Сперва Робер не задумывался о том, как Коко выбрался из Олларии вместе с пусть и небольшим, но караваном, потом вспомнил про «висельников» и Салига-Салигана. Новоиспеченный дукс друзьям по-своему предан, и баронесса это знает, они почти наверняка встретились, а барон еще более наверняка состоит с Салиганом в переписке, не бросит же он свою коллекцию на произвол судьбы! Коко должен сообщить маркизу о выполнении поручения, а тот расскажет Марианне, что ее глупый маршал выбрался из ловушки. Салиган – вор и шпион, но не бесчувственная дубина, будь иначе, он бы не вернул цепь Никола…
Когда за еще густыми каштанами показался кокетливый флюгер-морискилла, Робер почти уверился, что его ждет, самое малое, переданный на словах привет. О том, что хозяина не окажется дома, Эпинэ не подумал, а его не оказалось. Незнакомый пожилой домоправитель со сдержанным достоинством сообщил, что господин барон в отъезде, но легкий ужин будет подан не позднее, чем через час, камин же в Ящеричной гостиной разожгут незамедлительно.
Робер оглянулся на свой эскорт – не то чтобы чрезмерный, но значительный. Домоправитель понял это по-своему и объяснил, что Капуль с радостью примет и людей, и лошадей. Это все и решило – гнать на ночь глядя уставший отряд к Гаржиаку смысла не имело. Велев неизменному Дювье устраиваться, Эпинэ проследовал за юным слугой, судя по носу и родинке на щеке, внуком домоправителя.
Ящеричная гостиная была выдержана в зеленых тонах. Разумеется, она уступала столичным залам, но рука Коко ощущалась и здесь. На небольшом возвышении томно скучали музыкальные инструменты, малахитовые занавеси удерживались черными шнурами, а с каминной полки глядели игривые ящерицы с подсвечниками, вырастающими из бронзовых шипастых спин. Еще одна ящерица обитала в камине среди пылающего огня. Знакомо пахло горьковатыми багряноземельскими смолами.
– А где Эвро? – спросил Эпинэ у занявшегося сервировкой слуги. – Левретка…
– У хозяйки, – откликнулся тот, сосредоточенно ровняя ножи и вилки.
– Что?! Что ты сказал?
– У хозяйки песик, – растерянно повторил парнишка. – В Уточках…
– Хозяйка… Она там?!
– Конечно. И хозяин туда поехали.
– Где? Где эти Уточки?!
Робер еще никогда не седлал коня так быстро. Бедный Дракко остался без ужина, но пешком до этих самых Уточек часа три.
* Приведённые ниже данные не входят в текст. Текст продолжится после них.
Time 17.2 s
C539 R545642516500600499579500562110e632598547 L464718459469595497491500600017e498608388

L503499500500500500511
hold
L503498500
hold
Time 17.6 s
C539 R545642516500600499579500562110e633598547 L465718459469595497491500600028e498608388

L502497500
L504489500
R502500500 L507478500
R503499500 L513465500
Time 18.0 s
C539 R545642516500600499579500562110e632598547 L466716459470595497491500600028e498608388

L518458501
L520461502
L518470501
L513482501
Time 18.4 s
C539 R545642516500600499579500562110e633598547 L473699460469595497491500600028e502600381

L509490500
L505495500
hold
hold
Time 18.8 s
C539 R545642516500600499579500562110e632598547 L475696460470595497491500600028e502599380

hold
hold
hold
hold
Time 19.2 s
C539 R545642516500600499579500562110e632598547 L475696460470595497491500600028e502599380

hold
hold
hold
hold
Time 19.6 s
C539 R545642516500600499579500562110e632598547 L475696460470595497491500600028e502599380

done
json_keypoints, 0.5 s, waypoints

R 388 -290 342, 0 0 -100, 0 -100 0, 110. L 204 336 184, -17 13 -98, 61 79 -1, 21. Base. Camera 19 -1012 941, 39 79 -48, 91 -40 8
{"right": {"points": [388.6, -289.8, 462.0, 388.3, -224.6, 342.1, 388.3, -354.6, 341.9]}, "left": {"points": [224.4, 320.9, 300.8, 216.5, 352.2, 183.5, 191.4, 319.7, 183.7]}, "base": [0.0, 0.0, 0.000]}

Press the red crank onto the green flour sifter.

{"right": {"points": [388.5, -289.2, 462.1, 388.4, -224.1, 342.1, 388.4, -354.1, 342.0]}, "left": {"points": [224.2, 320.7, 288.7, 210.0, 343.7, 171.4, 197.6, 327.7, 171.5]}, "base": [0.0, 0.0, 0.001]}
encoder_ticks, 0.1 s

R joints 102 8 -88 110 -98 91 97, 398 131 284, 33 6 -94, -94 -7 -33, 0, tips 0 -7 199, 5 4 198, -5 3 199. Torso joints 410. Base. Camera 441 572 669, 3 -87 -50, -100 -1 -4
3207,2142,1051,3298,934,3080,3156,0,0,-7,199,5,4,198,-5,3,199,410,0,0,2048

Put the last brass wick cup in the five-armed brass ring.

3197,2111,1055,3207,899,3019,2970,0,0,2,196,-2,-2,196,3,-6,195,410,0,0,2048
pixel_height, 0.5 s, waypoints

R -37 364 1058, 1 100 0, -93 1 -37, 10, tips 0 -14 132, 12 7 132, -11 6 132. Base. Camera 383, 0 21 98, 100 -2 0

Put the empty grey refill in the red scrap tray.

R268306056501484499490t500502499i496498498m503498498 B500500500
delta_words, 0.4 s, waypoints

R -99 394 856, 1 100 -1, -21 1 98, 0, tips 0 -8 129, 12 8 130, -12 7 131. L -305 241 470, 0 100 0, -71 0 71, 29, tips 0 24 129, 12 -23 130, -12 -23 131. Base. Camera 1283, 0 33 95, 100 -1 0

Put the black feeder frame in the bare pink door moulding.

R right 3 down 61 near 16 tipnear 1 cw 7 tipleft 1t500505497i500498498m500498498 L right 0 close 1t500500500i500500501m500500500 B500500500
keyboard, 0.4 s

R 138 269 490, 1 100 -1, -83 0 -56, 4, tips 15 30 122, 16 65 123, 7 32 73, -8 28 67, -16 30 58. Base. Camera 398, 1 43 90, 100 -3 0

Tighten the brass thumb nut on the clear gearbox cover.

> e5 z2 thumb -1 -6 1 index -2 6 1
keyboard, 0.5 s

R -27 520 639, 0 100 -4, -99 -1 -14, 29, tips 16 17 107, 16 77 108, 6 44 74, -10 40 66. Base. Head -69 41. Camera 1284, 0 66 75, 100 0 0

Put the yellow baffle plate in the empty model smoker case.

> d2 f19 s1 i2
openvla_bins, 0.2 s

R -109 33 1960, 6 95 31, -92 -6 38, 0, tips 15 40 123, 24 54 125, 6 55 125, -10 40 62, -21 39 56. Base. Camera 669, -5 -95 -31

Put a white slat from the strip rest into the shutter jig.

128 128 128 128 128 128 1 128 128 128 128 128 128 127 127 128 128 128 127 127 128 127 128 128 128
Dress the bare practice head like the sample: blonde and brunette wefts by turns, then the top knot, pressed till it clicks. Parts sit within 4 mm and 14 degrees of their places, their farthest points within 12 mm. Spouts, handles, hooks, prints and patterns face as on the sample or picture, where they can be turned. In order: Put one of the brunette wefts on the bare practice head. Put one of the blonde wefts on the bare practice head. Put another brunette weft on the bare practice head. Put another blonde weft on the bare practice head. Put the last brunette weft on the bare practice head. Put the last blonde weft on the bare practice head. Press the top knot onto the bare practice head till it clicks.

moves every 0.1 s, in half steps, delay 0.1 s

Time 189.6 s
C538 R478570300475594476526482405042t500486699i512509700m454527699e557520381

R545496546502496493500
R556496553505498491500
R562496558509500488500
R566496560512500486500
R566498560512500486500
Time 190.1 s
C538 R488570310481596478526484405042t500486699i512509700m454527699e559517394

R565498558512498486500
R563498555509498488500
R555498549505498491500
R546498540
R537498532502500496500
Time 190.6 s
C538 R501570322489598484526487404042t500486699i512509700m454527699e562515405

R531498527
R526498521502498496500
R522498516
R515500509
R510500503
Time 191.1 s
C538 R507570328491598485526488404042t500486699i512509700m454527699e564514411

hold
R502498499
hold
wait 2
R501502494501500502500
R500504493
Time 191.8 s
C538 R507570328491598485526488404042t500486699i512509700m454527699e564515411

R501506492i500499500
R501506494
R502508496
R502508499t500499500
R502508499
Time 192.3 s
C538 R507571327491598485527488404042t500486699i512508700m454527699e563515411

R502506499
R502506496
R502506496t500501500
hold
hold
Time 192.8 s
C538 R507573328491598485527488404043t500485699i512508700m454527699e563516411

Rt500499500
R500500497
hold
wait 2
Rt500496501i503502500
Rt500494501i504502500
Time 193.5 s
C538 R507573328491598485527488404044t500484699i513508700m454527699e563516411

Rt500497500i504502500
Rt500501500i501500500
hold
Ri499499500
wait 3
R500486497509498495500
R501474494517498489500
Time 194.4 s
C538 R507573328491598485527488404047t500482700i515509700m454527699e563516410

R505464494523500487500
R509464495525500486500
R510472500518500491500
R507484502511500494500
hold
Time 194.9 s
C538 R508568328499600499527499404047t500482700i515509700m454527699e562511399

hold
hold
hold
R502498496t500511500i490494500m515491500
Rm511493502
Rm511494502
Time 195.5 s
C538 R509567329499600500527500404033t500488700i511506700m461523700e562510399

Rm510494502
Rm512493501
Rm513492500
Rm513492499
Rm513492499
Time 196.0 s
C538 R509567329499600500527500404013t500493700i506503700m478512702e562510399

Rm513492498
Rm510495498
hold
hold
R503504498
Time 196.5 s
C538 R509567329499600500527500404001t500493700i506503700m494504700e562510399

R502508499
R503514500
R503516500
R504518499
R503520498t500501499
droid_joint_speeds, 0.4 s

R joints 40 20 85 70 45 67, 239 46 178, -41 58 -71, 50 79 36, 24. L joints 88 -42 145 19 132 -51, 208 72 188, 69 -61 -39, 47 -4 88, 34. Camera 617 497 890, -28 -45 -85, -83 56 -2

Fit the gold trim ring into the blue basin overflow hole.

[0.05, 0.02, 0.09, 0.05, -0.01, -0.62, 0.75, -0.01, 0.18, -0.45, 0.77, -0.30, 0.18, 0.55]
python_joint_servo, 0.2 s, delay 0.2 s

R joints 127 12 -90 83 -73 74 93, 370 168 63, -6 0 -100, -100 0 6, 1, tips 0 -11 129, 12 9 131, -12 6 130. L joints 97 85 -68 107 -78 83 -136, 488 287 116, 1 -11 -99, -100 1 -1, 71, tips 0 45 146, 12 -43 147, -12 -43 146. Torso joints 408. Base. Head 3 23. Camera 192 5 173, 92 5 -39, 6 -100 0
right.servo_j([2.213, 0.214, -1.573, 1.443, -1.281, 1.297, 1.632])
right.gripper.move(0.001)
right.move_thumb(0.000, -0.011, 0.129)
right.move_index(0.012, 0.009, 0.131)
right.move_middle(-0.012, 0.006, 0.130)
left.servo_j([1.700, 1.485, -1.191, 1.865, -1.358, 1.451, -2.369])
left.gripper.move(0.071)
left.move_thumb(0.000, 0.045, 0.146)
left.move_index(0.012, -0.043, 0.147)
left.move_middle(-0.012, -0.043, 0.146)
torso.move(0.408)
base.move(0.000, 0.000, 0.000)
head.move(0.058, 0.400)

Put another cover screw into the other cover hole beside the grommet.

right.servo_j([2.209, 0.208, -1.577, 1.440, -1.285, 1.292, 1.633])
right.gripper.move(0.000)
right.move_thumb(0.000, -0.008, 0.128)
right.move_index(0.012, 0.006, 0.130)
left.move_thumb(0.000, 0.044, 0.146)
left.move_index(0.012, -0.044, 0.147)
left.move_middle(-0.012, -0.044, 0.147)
– Если б господин сказали, что у него срочное…
– Мне нужна ваша госпожа!
– Она тут не бывает!
– Поэтому я и еду.
– Монсеньор, – Дювье уже держал Мэтра Жанно за недоуздок, – вы не можете один!
– Разумеется, я и дороги-то не знаю. Меня проводит… Как тебя зовут?
– Жак, то есть… Мое имя – Эпий.
– Монсеньор, мы с вами. – Дювье не отцепится, разве что дать ему по башке.
– Хорошо.
Идти друг к другу целую вечность и встретиться при ораве хороших, замечательных, бесценных людей, Леворукий бы их побрал!.. Так, может, послать записку? И остаться на всю ночь с ящерицами и флейтами?! Немыслимо!
– Эпий, она здорова?
– Да… Спасибо святой Октавии, обошлось.
2
– Я подтвердил, что вы действовали в рамках выданных вам полномочий. – Фельдмаршал говорил, будто незрелый лимон сосал. – Я даже готов допустить, что вы не нашли иного выхода.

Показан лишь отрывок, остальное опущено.